“Esta es la revolución”, eso fue lo que le dijo el constituyente Otty Patiño a un joven Gustavo Petro cuando lo visitó en las aterciopeladas instalaciones de la Asamblea Nacional promediando 1991. Petro desestimó esa apreciación de Otty (aunque nunca olvidó la frase) y luego considero, tras conversar con Antonio Navarro, que, si los tanques del régimen se levantaban contra la constituyente, el M-19 podría sublevar al pueblo para logar una verdadera revolución “en defensa de la constituyente”. Así lo relata el mismo Petro en su autobiografía sentimental, Una vida, muchas vidas.
De esa “revolución” solo queda el recuerdo y el Petro presidente se ha sabido ajustar a las cambiantes circunstancias de la gobernabilidad y ha recurrido al pragmatismo. Su extensa trayectoria política, sus frustraciones como gobernante tras su paso por la alcaldía de Bogotá y una estratégica interpretación del signo de los tiempos (que lo conectó con generaciones muy distantes del ideal simbólico del revolucionario heroico), han moldeado su perspectiva del cambio como un estadio institucional, transicional y necesario para acercar a Colombia a los contornos de la modernidad.
Ese es el cambio. Una ambiciosa agenda reformista que navega sobre las posibilidades otorgadas por la Constitución Política; entre la negociación permanente y las componendas con sectores de la clase política tradicional, sin atisbo a la vista de una “constituyente territorial” o si acaso una profunda cirugía a la estructura del diseño institucional. Un cambio que se apoya en una poderosa matriz simbólica (que se tenderá a desgastar con los años) y en la frustración desatada por varias generaciones de excluidos, perseguidos y marginados.
Sin embargo, el cambio también se debe hacer con una porción de “los mismos de siempre” y eso es algo que muchos “indignados” que apoyaron la dupla Petro-Francia no han podido entender, pues creen, idealmente y pecando de cierta ingenuidad, que el cambio es la antesala de una revolución definitiva y total. Tal vez, ese “purismo en las formas” explica su creciente malestar con el nombramiento de políticos tradicionales en algunas embajadas (como el exsenador conservador Juan Manuel Corzo que finalmente fue nombrado embajador en Paraguay) o en cargos ministeriales.
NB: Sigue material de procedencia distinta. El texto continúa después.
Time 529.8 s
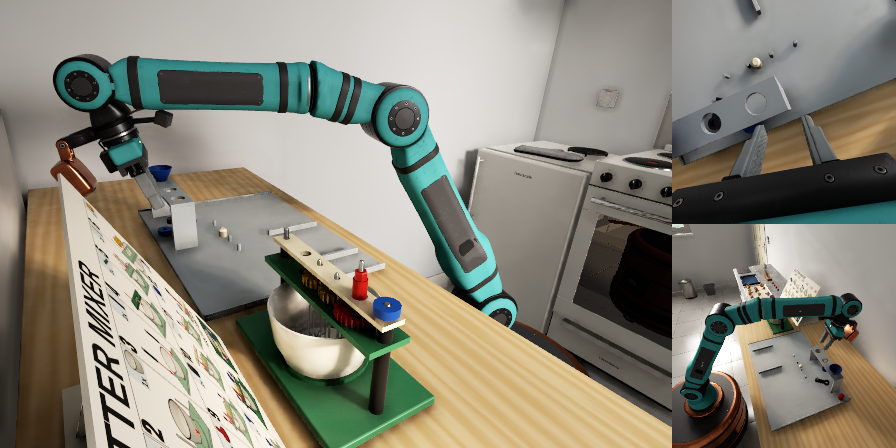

Y eso no quiere decir que los sectores tradicionales que se montaron en la coalición gobiernista se hayan “rehabilitado” o sintonizado con una agenda de transformación. Para nada. No hay que ser tan ingenuos. Tanto el partido de la U, el Liberal y el Conservador se comportan como remoras que se adaptan sin contemplación al poder de turno. Si el presidente fuera Federico Gutiérrez o Rodolfo Hernández seguramente serían coalición de gobierno (sumando a Cambio Radical). No se puede olvidar que su apoyo a Petro se dio en las “últimas de cambio” y ante la contundencia del mandato ciudadano.
El presidente debe sortear con esa realidad y estabilizar, en la medida de lo posible, los incentivos de los partidos tradicionales anclados al cambio. Es un clásico “matrimonio por conveniencia”, en el cual el gobierno amarra su gobernabilidad en el Congreso y los sectores tradicionales mantienen los espacios de poder que les permiten reproducir sus prácticas clientelistas a nivel territorial. Algo difícil de digerir para electores radicalizados (por la indignación o la frustración) y poco conocedores del intríngulis que caracteriza esa política menuda.
Al no alcanzar mayorías propias el Congreso se tornó previsible que en el gobierno Petro se avecinaba un camino lleno de acomodos y componendas. También resultaba imposible lograr esas mayorías. El famoso 55/86 de Gustavo Bolívar solo fue una entelequia sin el más mínimo sustento cualitativo o cuantitativo. La renovación del Congreso demanda una transformación de la cultura política y hasta en la forma como el elector de a pie interactúa con las múltiples expresiones del poder político. Para eso todavía falta mucho y no creo que se puede alcanzar en el corto plazo.
Sin la participación coyuntural de esos sectores tradicionales, el cambio no será posible. Así tengamos claro que su adhesión tiene fecha de caducidad y que, si las circunstancias lo ameritan, en algunos años podrían desmantelar lo que ahora están apoyando, pues su lógica es enfermiza: una norma se cambia con otra norma.
Así a muchos no le guste, esto es el cambio, nunca se pensó que fuera una revolución.